Lindy had decided this was to be 'her' ulta goal. The 50k at Canberra, coinciding with World Parkinsons Day, would be a chance to raise money and awareness. Again, when the event collapsed around her, she moved her focus and the “Friends of Lindy 50k” was born.

Early in the predawn on 11th April, a few hardy (and cold) souls started off around the Lake in central Canberra. I sepnt a little time with Lindy and her sister Heather during the first part of the race, listening to their stories and gaining so much insight from them both.

After about 17k, I woke my sleeping girls from our parked car (my children have to keep strange hours in bizarre places to accomodate my obsessions), and we went across the lake to run in the Womens and Girls 5k Fun Run. For Alana is was a race to test our her training. She did so well, coming 53rd out of 1100 women. For Sara, it was one of a few runs each week to keep her hand in for school cross country season. For me, it was another 5k closer to 50k for the day.

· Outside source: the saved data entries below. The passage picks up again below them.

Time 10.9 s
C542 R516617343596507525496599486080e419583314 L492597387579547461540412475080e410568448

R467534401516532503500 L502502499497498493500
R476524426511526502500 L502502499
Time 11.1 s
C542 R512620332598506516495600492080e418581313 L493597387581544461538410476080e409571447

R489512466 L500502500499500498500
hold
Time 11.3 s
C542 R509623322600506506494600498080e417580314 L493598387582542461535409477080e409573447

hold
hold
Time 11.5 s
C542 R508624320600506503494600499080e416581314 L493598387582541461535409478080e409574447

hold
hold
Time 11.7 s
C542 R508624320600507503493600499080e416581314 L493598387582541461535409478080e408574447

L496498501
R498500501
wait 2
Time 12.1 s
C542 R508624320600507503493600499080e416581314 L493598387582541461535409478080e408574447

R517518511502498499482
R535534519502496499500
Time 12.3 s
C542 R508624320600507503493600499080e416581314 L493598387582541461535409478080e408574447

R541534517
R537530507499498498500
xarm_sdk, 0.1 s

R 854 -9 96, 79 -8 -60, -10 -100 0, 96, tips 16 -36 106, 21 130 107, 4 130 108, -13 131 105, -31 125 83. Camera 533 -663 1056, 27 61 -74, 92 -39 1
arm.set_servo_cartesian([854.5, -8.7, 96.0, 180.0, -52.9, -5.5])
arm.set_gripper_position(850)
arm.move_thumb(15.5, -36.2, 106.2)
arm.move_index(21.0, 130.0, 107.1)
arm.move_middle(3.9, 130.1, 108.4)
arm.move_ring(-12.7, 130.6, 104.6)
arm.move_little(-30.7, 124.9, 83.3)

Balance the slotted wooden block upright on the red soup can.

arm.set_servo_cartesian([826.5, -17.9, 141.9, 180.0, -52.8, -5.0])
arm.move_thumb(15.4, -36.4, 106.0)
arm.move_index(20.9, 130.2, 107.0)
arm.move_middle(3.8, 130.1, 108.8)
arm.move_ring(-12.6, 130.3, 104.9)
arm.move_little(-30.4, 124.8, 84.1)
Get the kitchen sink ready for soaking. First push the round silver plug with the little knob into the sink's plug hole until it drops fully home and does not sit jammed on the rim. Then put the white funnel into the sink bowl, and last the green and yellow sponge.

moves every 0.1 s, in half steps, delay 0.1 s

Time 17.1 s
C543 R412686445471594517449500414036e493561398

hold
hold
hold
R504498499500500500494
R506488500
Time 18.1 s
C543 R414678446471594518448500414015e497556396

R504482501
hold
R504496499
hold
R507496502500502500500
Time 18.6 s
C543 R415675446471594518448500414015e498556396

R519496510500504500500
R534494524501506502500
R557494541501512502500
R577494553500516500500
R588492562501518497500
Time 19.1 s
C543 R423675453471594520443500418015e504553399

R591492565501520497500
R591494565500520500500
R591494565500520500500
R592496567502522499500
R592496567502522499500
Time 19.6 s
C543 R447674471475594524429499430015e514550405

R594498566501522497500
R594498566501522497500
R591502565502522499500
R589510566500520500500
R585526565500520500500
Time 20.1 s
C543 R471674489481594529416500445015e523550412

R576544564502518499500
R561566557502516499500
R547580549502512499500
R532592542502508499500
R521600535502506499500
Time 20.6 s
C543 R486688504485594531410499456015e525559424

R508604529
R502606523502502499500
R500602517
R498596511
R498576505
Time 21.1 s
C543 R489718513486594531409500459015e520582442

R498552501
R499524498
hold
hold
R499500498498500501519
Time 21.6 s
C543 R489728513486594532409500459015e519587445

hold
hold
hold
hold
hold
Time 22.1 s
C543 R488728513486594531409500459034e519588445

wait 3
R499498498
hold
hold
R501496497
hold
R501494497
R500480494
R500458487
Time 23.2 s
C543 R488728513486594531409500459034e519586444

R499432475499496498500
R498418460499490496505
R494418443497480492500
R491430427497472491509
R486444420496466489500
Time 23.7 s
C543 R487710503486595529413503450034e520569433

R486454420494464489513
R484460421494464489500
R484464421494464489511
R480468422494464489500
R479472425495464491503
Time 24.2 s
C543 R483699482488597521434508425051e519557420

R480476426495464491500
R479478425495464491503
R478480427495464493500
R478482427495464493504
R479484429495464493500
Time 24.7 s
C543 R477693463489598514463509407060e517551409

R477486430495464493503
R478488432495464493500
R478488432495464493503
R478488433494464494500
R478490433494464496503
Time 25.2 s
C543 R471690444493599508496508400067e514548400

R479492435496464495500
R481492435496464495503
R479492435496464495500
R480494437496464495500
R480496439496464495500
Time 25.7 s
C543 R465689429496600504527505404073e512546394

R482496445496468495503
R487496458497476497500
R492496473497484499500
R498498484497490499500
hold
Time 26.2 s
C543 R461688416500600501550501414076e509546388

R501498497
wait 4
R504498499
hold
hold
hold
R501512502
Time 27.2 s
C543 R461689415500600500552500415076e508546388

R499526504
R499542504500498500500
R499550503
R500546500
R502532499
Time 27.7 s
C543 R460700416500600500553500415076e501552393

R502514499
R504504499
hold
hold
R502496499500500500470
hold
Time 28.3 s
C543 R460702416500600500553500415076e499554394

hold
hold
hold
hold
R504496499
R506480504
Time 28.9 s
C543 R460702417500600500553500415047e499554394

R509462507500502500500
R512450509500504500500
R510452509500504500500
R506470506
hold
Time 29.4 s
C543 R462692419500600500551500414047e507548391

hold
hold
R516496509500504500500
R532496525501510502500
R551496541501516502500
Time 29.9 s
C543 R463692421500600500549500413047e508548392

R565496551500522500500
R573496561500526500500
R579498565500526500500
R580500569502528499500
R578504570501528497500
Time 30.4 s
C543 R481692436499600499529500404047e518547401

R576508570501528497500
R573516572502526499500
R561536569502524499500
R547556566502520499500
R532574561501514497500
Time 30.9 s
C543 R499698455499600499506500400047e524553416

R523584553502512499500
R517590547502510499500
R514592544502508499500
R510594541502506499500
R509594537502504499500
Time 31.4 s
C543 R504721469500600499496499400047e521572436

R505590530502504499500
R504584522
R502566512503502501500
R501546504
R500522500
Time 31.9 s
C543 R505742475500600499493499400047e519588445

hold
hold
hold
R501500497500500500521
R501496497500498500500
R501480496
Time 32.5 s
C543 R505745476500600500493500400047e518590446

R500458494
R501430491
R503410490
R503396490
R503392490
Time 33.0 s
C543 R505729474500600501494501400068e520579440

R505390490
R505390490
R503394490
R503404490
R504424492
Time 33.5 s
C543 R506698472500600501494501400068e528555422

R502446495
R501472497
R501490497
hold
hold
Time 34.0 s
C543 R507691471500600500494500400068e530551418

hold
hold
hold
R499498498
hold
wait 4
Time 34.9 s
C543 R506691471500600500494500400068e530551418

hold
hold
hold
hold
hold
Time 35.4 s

I must have looked a sight, jogging around like a lunatic before the start, and again after the finish, while the presentations were on! However, by the time we rejoined the crew back at the Fat Ass, I was up to about 30k. I met Lindy again and found out that I was now a fair few km behind her due to the proceedings at the fun run.

My goal was to catch her and Heather, so as to finish with them. I took my shoes off (relief) and proceeded to run a good number of km, catching up quickly. Alana joined me for my plod, and by the conclusion, had run 21k of her own! What an effort.

The last 20k just rolled by, and I walked the last ½ lap with Lindy, Heather and several others, to see her over the line for her 50k. What a great achievement. I'm inspired beyond words. So excited I decided to go back and finish off with another runner who was doing 60k... Arnie.

Across the day, I did 54k, in not too bad a time, and had a blast. A community of people came together to see something take place.... something that will stand in our minds for a long time to come. I feel honoured to have been a part of this, and I trust Lindy goes on to see many more goals reached in her life.